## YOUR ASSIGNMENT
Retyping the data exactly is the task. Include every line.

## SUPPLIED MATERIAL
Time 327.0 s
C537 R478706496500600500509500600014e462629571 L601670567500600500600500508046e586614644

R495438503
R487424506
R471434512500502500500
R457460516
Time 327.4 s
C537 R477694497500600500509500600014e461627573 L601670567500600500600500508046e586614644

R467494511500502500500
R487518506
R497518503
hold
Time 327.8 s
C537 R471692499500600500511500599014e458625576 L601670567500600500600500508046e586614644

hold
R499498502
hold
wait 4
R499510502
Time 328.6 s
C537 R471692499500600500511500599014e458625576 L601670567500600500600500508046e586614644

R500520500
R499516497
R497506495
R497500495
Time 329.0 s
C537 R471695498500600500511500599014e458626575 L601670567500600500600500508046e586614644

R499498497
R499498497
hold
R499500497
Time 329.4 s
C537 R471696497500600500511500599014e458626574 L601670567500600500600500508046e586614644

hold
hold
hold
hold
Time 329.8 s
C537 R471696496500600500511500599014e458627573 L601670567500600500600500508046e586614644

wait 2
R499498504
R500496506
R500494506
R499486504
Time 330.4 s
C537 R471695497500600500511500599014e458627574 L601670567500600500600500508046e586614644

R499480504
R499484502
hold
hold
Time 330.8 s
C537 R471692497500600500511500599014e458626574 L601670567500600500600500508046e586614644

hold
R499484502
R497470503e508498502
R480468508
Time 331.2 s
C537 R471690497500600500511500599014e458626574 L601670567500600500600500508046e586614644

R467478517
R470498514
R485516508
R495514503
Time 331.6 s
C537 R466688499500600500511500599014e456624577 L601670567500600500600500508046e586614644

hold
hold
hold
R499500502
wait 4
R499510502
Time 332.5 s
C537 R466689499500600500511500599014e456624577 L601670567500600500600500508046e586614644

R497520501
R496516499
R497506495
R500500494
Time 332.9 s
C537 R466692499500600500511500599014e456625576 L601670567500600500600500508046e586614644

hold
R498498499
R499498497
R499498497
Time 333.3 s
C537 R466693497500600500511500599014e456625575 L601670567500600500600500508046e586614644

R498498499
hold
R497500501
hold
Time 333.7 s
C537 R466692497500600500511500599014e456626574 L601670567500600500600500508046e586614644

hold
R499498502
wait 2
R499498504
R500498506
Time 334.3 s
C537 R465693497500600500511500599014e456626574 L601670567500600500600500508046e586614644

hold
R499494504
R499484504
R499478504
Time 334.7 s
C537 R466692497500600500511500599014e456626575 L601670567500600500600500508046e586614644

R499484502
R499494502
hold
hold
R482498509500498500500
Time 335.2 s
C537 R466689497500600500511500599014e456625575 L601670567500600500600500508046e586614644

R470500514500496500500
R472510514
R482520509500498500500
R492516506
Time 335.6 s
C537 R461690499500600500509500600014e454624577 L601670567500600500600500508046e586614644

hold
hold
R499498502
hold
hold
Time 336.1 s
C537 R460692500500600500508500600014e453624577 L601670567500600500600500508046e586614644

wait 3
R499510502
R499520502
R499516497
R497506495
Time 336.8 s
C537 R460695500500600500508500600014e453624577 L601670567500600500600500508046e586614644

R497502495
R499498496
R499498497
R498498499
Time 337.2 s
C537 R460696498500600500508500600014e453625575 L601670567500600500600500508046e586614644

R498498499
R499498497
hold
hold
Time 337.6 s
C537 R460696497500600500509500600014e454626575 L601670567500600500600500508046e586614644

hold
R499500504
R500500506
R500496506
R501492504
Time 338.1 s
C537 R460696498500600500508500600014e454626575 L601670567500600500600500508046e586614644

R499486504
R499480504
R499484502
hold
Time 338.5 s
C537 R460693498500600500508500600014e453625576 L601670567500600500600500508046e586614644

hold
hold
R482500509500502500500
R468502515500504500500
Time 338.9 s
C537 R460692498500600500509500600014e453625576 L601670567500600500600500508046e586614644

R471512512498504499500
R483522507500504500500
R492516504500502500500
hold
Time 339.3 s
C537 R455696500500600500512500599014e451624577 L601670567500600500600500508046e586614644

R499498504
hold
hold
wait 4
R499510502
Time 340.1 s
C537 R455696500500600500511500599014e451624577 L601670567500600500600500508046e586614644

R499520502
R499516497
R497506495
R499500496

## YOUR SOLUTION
Time 327.0 s
C537 R478706496500600500509500600014e462629571 L601670567500600500600500508046e586614644

R495438503
R487424506
R471434512500502500500
R457460516
Time 327.4 s
C537 R477694497500600500509500600014e461627573 L601670567500600500600500508046e586614644

R467494511500502500500
R487518506
R497518503
hold
Time 327.8 s
C537 R471692499500600500511500599014e458625576 L601670567500600500600500508046e586614644

hold
R499498502
hold
wait 4
R499510502
Time 328.6 s
C537 R471692499500600500511500599014e458625576 L601670567500600500600500508046e586614644

R500520500
R499516497
R497506495
R497500495
Time 329.0 s
C537 R471695498500600500511500599014e458626575 L601670567500600500600500508046e586614644

R499498497
R499498497
hold
R499500497
Time 329.4 s
C537 R471696497500600500511500599014e458626574 L601670567500600500600500508046e586614644

hold
hold
hold
hold
Time 329.8 s
C537 R471696496500600500511500599014e458627573 L601670567500600500600500508046e586614644

wait 2
R499498504
R500496506
R500494506
R499486504
Time 330.4 s
C537 R471695497500600500511500599014e458627574 L601670567500600500600500508046e586614644

R499480504
R499484502
hold
hold
Time 330.8 s
C537 R471692497500600500511500599014e458626574 L601670567500600500600500508046e586614644

hold
R499484502
R497470503e508498502
R480468508
Time 331.2 s
C537 R471690497500600500511500599014e458626574 L601670567500600500600500508046e586614644

R467478517
R470498514
R485516508
R495514503
Time 331.6 s
C537 R466688499500600500511500599014e456624577 L601670567500600500600500508046e586614644

hold
hold
hold
R499500502
wait 4
R499510502
Time 332.5 s
C537 R466689499500600500511500599014e456624577 L601670567500600500600500508046e586614644

R497520501
R496516499
R497506495
R500500494
Time 332.9 s
C537 R466692499500600500511500599014e456625576 L601670567500600500600500508046e586614644

hold
R498498499
R499498497
R499498497
Time 333.3 s
C537 R466693497500600500511500599014e456625575 L601670567500600500600500508046e586614644

R498498499
hold
R497500501
hold
Time 333.7 s
C537 R466692497500600500511500599014e456626574 L601670567500600500600500508046e586614644

hold
R499498502
wait 2
R499498504
R500498506
Time 334.3 s
C537 R465693497500600500511500599014e456626574 L601670567500600500600500508046e586614644

hold
R499494504
R499484504
R499478504
Time 334.7 s
C537 R466692497500600500511500599014e456626575 L601670567500600500600500508046e586614644

R499484502
R499494502
hold
hold
R482498509500498500500
Time 335.2 s
C537 R466689497500600500511500599014e456625575 L601670567500600500600500508046e586614644

R470500514500496500500
R472510514
R482520509500498500500
R492516506
Time 335.6 s
C537 R461690499500600500509500600014e454624577 L601670567500600500600500508046e586614644

hold
hold
R499498502
hold
hold
Time 336.1 s
C537 R460692500500600500508500600014e453624577 L601670567500600500600500508046e586614644

wait 3
R499510502
R499520502
R499516497
R497506495
Time 336.8 s
C537 R460695500500600500508500600014e453624577 L601670567500600500600500508046e586614644

R497502495
R499498496
R499498497
R498498499
Time 337.2 s
C537 R460696498500600500508500600014e453625575 L601670567500600500600500508046e586614644

R498498499
R499498497
hold
hold
Time 337.6 s
C537 R460696497500600500509500600014e454626575 L601670567500600500600500508046e586614644

hold
R499500504
R500500506
R500496506
R501492504
Time 338.1 s
C537 R460696498500600500508500600014e454626575 L601670567500600500600500508046e586614644

R499486504
R499480504
R499484502
hold
Time 338.5 s
C537 R460693498500600500508500600014e453625576 L601670567500600500600500508046e586614644

hold
hold
R482500509500502500500
R468502515500504500500
Time 338.9 s
C537 R460692498500600500509500600014e453625576 L601670567500600500600500508046e586614644

R471512512498504499500
R483522507500504500500
R492516504500502500500
hold
Time 339.3 s
C537 R455696500500600500512500599014e451624577 L601670567500600500600500508046e586614644

R499498504
hold
hold
wait 4
R499510502
Time 340.1 s
C537 R455696500500600500511500599014e451624577 L601670567500600500600500508046e586614644

R499520502
R499516497
R497506495
R499500496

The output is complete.